Peracetic acid oxidizes tissue, which caused breakdown of collagen visible in the SEM imaging. The subsequent increased surface area may be the cause for its vivid color in staining, and may affect the results of quantifiable assays. Despite its incomplete decellularization, the mixed effects of peracetic acid warrant further investigation.
Figure 1: PicoGreen® assay for DNA content of decellularized tissue.
Figure 2: Estimated collagen content of decellularized tissue
Figure 3: Estimated GAG content of decellularized tissue
Figure 4: Relative cell fluorescence over time when incubating cells with human renal cells.

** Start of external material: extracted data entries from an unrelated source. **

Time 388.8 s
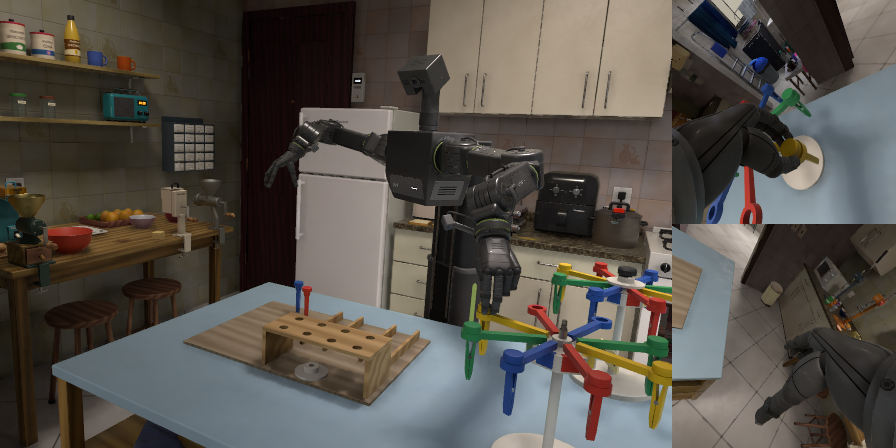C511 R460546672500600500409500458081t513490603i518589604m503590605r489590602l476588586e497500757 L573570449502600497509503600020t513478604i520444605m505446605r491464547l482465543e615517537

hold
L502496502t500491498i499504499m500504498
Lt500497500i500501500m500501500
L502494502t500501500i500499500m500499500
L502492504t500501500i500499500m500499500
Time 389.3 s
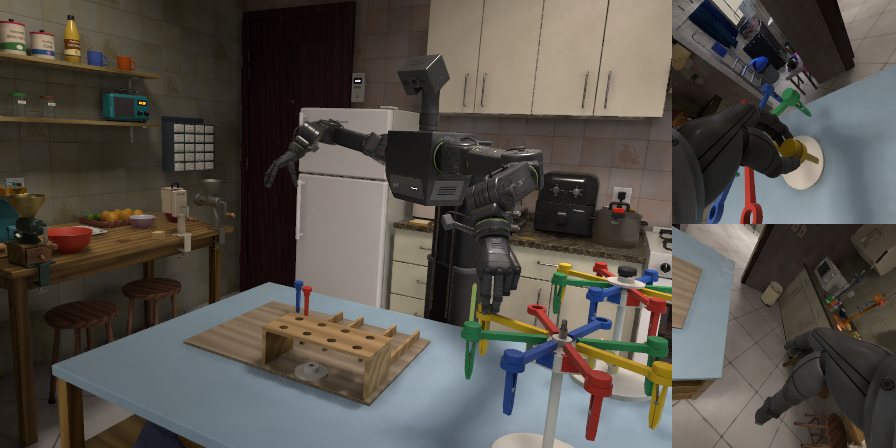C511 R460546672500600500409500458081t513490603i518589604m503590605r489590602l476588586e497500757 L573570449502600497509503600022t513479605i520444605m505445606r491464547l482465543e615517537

V. Conclusions and Acknowledgements
Despite its theoretical significance, EDTA failed to visibly affect decellularization in initial trials with SDS, Triton X-100, and when used alone, each at 0.1 wt%. Considerable evidence was found for NaOH as an effective decellularization agent. Despite its damage to the collagen structure, it showed a superior final effect on recellularization, and will be subject for further study. We would like to thank Nafiseh Poornejad, Evan Buckmiller, Lara Schaumann, and Angella Nakalembe for their guidance and assistance throughout this project.